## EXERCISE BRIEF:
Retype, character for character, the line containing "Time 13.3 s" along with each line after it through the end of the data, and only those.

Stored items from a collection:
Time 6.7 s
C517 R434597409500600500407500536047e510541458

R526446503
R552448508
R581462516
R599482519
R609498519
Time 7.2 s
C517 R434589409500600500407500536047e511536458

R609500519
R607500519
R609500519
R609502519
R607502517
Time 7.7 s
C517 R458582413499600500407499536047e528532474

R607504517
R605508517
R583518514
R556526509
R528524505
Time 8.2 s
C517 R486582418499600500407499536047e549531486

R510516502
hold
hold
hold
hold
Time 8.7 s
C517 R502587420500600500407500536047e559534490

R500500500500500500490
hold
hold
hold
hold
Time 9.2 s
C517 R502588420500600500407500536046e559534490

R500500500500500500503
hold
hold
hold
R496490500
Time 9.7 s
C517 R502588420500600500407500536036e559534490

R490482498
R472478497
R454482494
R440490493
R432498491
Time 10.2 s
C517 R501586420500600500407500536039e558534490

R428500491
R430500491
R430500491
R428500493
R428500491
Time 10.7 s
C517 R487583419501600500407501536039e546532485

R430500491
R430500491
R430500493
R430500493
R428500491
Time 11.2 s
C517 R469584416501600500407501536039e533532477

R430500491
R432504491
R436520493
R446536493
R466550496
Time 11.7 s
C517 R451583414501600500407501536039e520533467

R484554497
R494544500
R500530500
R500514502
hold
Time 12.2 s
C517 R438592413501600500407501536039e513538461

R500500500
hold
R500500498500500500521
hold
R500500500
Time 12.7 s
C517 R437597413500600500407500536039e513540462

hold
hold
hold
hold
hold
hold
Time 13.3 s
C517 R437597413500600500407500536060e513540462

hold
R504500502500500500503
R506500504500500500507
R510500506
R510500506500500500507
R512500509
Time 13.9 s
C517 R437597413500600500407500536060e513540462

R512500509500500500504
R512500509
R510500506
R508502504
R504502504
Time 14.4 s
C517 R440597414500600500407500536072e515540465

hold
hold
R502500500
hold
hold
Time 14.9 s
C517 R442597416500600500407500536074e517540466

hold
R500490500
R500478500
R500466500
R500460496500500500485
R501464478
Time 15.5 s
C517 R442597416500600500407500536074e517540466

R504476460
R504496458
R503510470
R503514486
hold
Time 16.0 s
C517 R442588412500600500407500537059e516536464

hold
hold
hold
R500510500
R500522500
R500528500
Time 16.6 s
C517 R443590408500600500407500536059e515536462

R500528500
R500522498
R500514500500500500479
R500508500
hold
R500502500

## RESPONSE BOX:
Time 13.3 s
C517 R437597413500600500407500536060e513540462

hold
R504500502500500500503
R506500504500500500507
R510500506
R510500506500500500507
R512500509
Time 13.9 s
C517 R437597413500600500407500536060e513540462

R512500509500500500504
R512500509
R510500506
R508502504
R504502504
Time 14.4 s
C517 R440597414500600500407500536072e515540465

hold
hold
R502500500
hold
hold
Time 14.9 s
C517 R442597416500600500407500536074e517540466

hold
R500490500
R500478500
R500466500
R500460496500500500485
R501464478
Time 15.5 s
C517 R442597416500600500407500536074e517540466

R504476460
R504496458
R503510470
R503514486
hold
Time 16.0 s
C517 R442588412500600500407500537059e516536464

hold
hold
hold
R500510500
R500522500
R500528500
Time 16.6 s
C517 R443590408500600500407500536059e515536462

R500528500
R500522498
R500514500500500500479
R500508500
hold
R500502500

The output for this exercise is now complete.